RNA transcription is the primary route through which genomes determine the phenotype of organisms. However, proper execution of this process on a genome-wide scale requires that (1.) the DNA of transcribed genes lies within portions of the genome that are accessible to RNA polymerase proteins, and (2.) that the mRNAs produced from these genes are stable enough in the cytoplasm to be translated. To complicate matters, many genomes are saturated with transposable elements (TEs) that must remain silent and not be transcribed. My work revolves around understanding the molecular mechanisms and evolutionary processes that govern DNA accessibility and RNA structure/stability. My first chapter focused on methylated CHH (mCHH) islands, short regions of high methylation near genes that are linked to TE silencing and partitioning the genome between actively transcribed and non-transcribed components. We analyzed the evolutionary conservation of mCHH islands among grass (family Poaceae) genomes, as well as their relationships with gene expression, genic methylation, and proximity to TEs. We found that they were seldom conserved in orthologous genes between species, but they often corresponded to insertions of certain DNA transposon families. They were also significantly negatively associated with methylated but positively associated with gene expression. Based on these findings, we propose a model wherein mCHH islands are a consequence of aberrant transcription leading to RNA-directed DNA methylation.

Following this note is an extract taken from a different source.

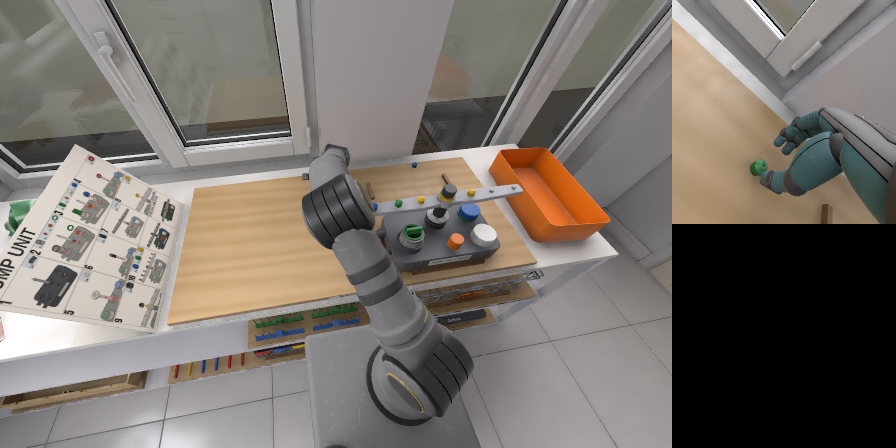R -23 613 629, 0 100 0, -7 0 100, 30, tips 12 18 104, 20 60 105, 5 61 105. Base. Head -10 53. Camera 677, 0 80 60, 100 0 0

An unsolved mystery in genome partitioning is how TEs are initially identified and targeted for silencing. One way that this process has been observed is through hairpin secondary structures that form whenever TEs escape silencing and are transcribed. These hairpins act as a signal that allows structured transcripts to be broken down into small (21–24-nt) RNAs, which then methylate complementary parts of the genome. My second chapter focused on analyzing the genome-wide prevalence of this phenomenon in maize (Zea mays), where we found that it is widespread across many types of TEs. We also found that, where they exist in genes, these hairpin-like structures have the same effect. The prevalence of these structures despite their epigenetic effects suggests a conflict between RNA function and stability.
Finally, I studied the evolutionary dynamics of secondary structure in Arabidopsis thaliana using a novel method to identify derived mutations that interrupt ancestral mRNA secondary structures. I found that these mutations, even those at synonymous sites, exist at reduced frequencies relative to putatively neutral mutations in the global Arabidopsis population. Based on population genetic data, I estimated the selective effects of these mutations; they are more deleterious than neutral mutations but not as deleterious as most missense mutations. The population frequencies also varied between Arabidopsis subpopulations on a geospatial scale and were correlated with temperature. I hypothesize that the correlates with temperature reflect the fact that secondary structures vary in part as a function of heat.